After looking at the existing bugs database, it seems
https://bugzilla.redhat.com/bugzilla/show_bug.cgi?id=147682
may be the same bug. But i'm unable to confirm that.
(The conclusion of this bug is that no-one was able to reproduce it)

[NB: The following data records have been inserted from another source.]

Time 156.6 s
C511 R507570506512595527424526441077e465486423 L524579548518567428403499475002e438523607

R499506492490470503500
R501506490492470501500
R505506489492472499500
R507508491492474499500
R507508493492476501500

Comment 1 David Teigland 2006-07-31 18:04:28 UTC

There's a chance this may have the same root cause as bz 172944.
One possible cause in this case is an unlock that happens while
another lock operation is still in progress on the same lock.
(GFS shouldn't do that and there is plenty of room for problems
like this in the dlm if it does happen for some reason).

In that scenario, the reply to the first operation reports
"cancel rep 0" because the dlm expects a return status of
EUNLOCK (for the unlock) but gets the 0 for the first op.
The reply to the unlock then reports "process_lockqueue_reply
... state 0" because the lock was removed from the waiting list.
If this is what happened, we should see a message of
"unlock cancel status %d" on one of the other nodes.  (Even
though this has nothing to do with lock cancelation.)

We could print some additional debug info to try to say more
definatively what's going wrong.  If we're successful at that
the best I think we could hope for is a work-around to detect
when this happens and does something special to handle it.

Comment 3 David Teigland 2006-10-17 16:35:14 UTC

If this is still a problem for the reporter then we should have our
QA group run a test like this.

Comment 4 Mathieu AVILA 2006-11-21 16:07:05 UTC

(sorry for the delay)

It never reproduced.
The problem is, this behaviour is not a desired one : the processes are taking
lots of time communicating and are therefore very slow.
We haven't continued investigating in that way. We will try as hard as possible
not to have 2 nodes accessing the very same data at the very time, although GFS
is designed just for that.
Therefore the bug may be there, but we it didn't happened again. Still, it would
be interesting to have this kind of tests run by your QA group.

Comment 5 David Teigland 2006-11-27 16:15:37 UTC

Will reopen this if it becomes a problem again.